So, you ask, what’s in the box Jay’s holding in the aisle? Hell if I know. “SELEX Galileo, a Finmeccanica company, is today leading a demonstration of IMSK (Integrated Mobile Security Kit),” an army-technology.com published presser reveals (in its own special way), “a European Union project that enables security teams at highprofile events such as economic summits to deliver improved security through the provision of improved situational awareness.” Hope that helps. Rest assured, there is gun stuff here. “At the event new and novel technologies include a sniper detection system that spots threats before shots are fired by scanning for the reflection from a sniper scope (and which can also detect any other scope, such as high power camera lenses).” Who knew that Kate Middleton and this guy had so much in common?
That gas mask won’t work too well without a canister.
Look close; it’s on the far side. Guy’s a lefty.
Nah, it’s a Finnish surplus mask, and they only have a position for a filter on the left.
Gubmint wants to make it harder for the skate board types to disrupt summits and conferences.
Iron sights? Kill flash?
McDonald’s finally got serious about transporting their “coffee.”
Right. ‘Cause we all know there isn’t a scope in the world that’s been treated with an anti-reflective coating on the business end.
Just get an extended tube off your objective lens and you won’t be seen. And, as pointed out, a good set of peep sights renders the entire idea non-operational.
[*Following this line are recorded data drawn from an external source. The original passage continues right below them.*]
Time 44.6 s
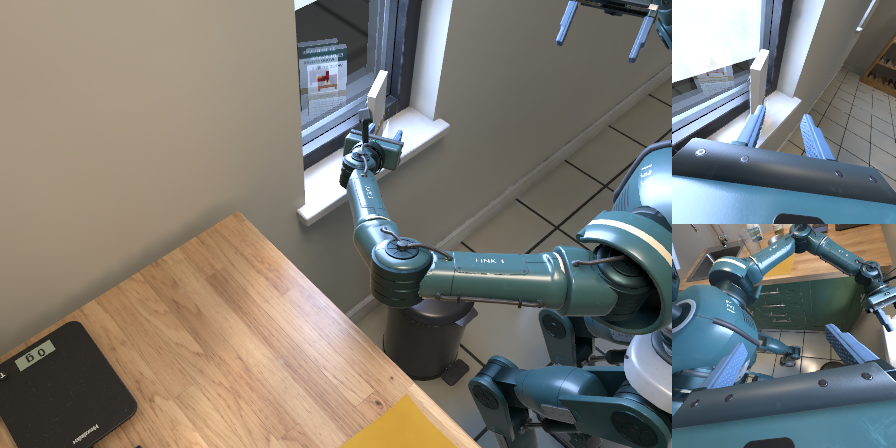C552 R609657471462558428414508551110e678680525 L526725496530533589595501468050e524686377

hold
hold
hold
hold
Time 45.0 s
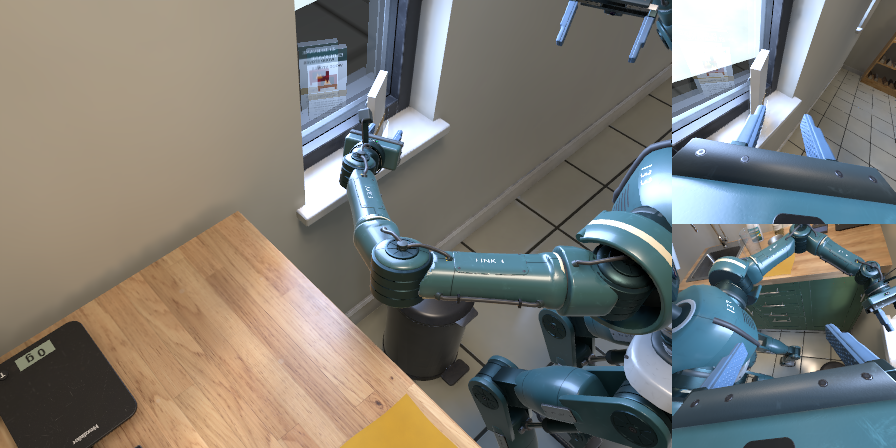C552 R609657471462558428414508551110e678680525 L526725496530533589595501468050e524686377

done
This is yet another example of a company preying on the ignorance of political hacks and bureaucrats.
Maybe someone will invent some kind of.. I dunno.. covering? One could drape over a scope to hide it? Some kind of… veil.. maybe?
Prime example of things being built by people who don’t understand what they’re building.
They understand what they’re building. The buyers just haven’t a clue about what they need. The shiny things sell.
If Battlefield 3 has taught me anything, it’s that you can see a scope aimed at you from .25 light years away.
Also, I’d be so friggin dead in combat.
“provision of improved situational awareness” is the finest example of beauracratic gibbirsh I’ve run across since the last time I got my hands on some internal Houston Independent School District memos.